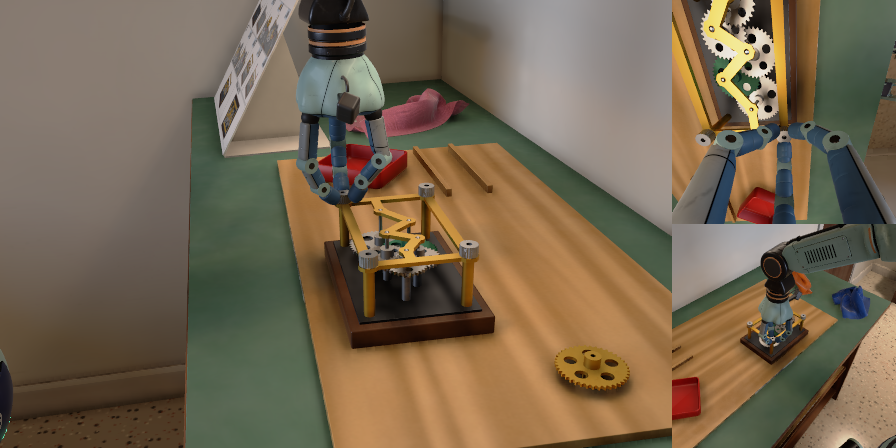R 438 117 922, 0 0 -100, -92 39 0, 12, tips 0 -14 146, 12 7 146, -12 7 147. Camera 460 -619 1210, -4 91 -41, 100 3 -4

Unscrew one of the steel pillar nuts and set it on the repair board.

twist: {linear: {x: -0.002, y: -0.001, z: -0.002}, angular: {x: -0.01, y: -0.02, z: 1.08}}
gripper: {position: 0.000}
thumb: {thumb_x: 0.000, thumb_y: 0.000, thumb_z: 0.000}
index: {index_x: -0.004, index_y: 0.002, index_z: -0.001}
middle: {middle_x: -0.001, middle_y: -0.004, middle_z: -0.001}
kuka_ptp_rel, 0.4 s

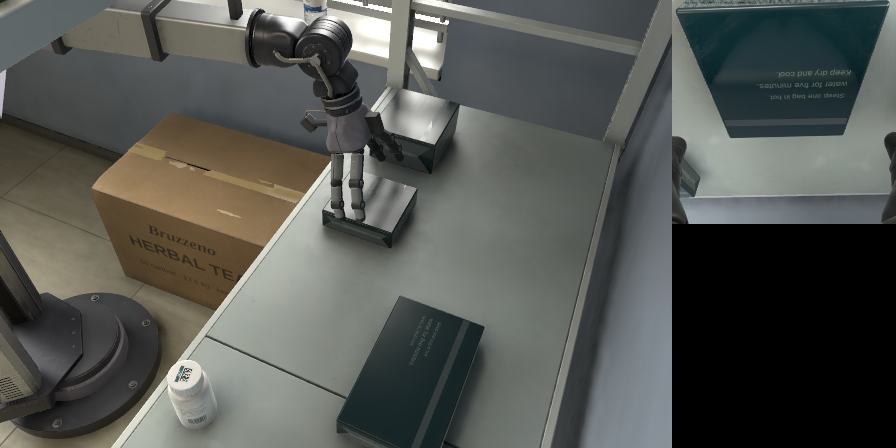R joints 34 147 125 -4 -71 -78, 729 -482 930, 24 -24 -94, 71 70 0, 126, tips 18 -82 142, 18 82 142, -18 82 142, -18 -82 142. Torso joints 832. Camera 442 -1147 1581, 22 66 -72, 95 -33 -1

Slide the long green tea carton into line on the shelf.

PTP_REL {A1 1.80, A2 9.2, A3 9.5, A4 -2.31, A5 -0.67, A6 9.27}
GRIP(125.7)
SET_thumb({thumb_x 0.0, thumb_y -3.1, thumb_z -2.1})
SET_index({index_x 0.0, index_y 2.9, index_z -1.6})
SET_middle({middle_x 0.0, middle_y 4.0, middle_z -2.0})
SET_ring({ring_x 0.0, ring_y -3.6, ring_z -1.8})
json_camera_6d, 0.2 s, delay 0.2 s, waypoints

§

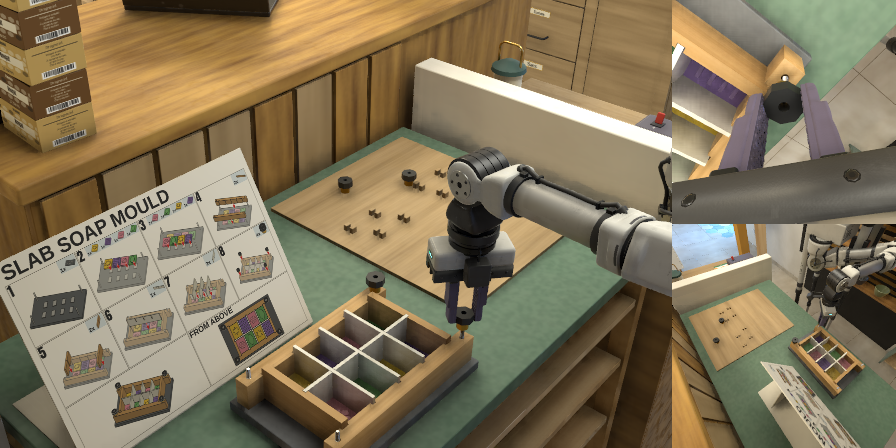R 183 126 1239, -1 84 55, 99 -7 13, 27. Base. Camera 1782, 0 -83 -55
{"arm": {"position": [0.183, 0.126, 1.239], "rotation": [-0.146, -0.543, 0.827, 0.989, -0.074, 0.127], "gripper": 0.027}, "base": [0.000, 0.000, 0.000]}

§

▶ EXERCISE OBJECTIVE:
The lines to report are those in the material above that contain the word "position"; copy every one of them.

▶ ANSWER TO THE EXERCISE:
gripper: {position: 0.000}
{"arm": {"position": [0.183, 0.126, 1.239], "rotation": [-0.146, -0.543, 0.827, 0.989, -0.074, 0.127], "gripper": 0.027}, "base": [0.000, 0.000, 0.000]}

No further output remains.